Kalau secara kontrak event, di band mana pun JPI berada, dari dulu dia selalu ada legal on paper dan materai, dan selalu straight kalau memang ada pembatalan dari pihak penyelenggara.

"Harus dibayar lunas! Biasanya pelunasan H-2. Kami enggak ngasih penalti ke pihak EO, cukup dilunasi saja. Tapi ada kasus sikon kalau pihak EO kabur atau menghilang sebelum tanggal acara. Nah, ini susah kalau kita minta pelunasan. Walhasil kita batal main dan hanya dapat DP aja, acaranya lewat gitu aja," jelas JPI.

Berbeda halnya jika EO-nya merupakan orang yang dia kenal atau teman. Biasanya, ungkap JPI, kedua belah pihak tidak men-treatment kesepakatan secara formal dan hanya berdasarkan kepercayaan. 

"Enggak pake kontrak on paper, yang penting transferan beres sebelum hari H," tukas Ivan, sapaannya.

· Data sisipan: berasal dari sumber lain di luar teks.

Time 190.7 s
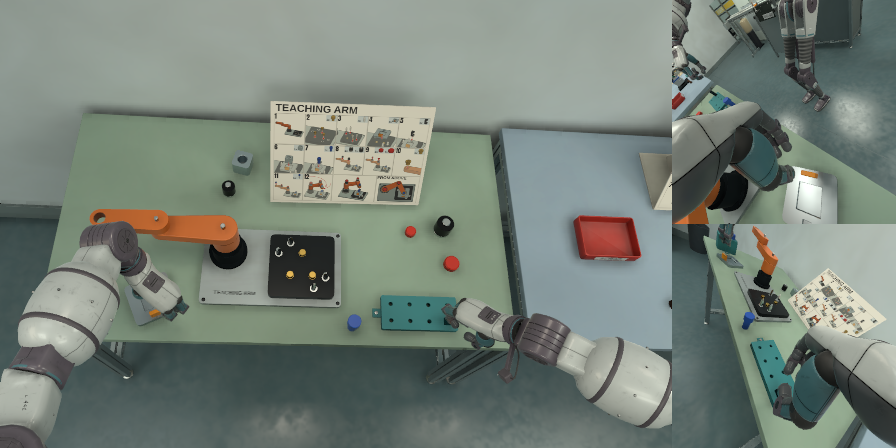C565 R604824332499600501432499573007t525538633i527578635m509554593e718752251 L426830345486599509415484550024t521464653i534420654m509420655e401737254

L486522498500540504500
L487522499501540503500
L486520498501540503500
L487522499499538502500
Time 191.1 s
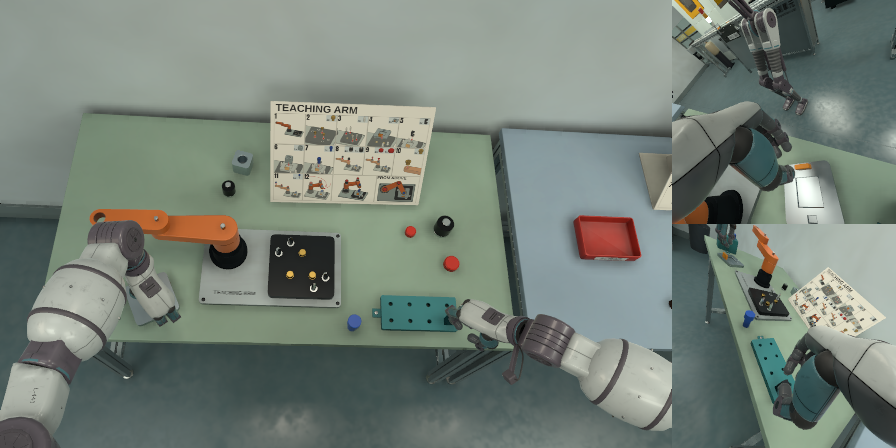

JPI juga mencontohkan ketika dirinya masih menjadi gitaris Boomerang. Sebuah kejadian pahit pernah dia alami dua kali saat tampil di Balikpapan dan Mojokerto. Saat itu, penyelenggara event meminta pelunasan honor dilakukan setelah show selesai, dan Boomerang memberikan toleransi. Tapi, kemudian penyelenggara beralasan mereka mengalami kerugian sehingga pelunasan tidak bisa keluar malam itu dan harus mundur.

Boomerang kembali memberikan toleransi kepada penyelenggara. Tapi, setelah batas waktu yang ditentukan, ternyata tidak ada niat baik dari penyelenggara untuk melunasi honor dan terus memberi alasan klise. Akhirnya mereka pun menghilang alias kabur.

"Nah, itu yang akhirnya jadi pelajaran bagi kami untuk bikin kontrak event yang straight. Ada DP baru bisa naik promo event, pelunasan H-2 baru kita berangkat ke kota acara berlangsung. Selama sistem itu enggak ada, ya udah... 'no payment no party'," tandas JPI.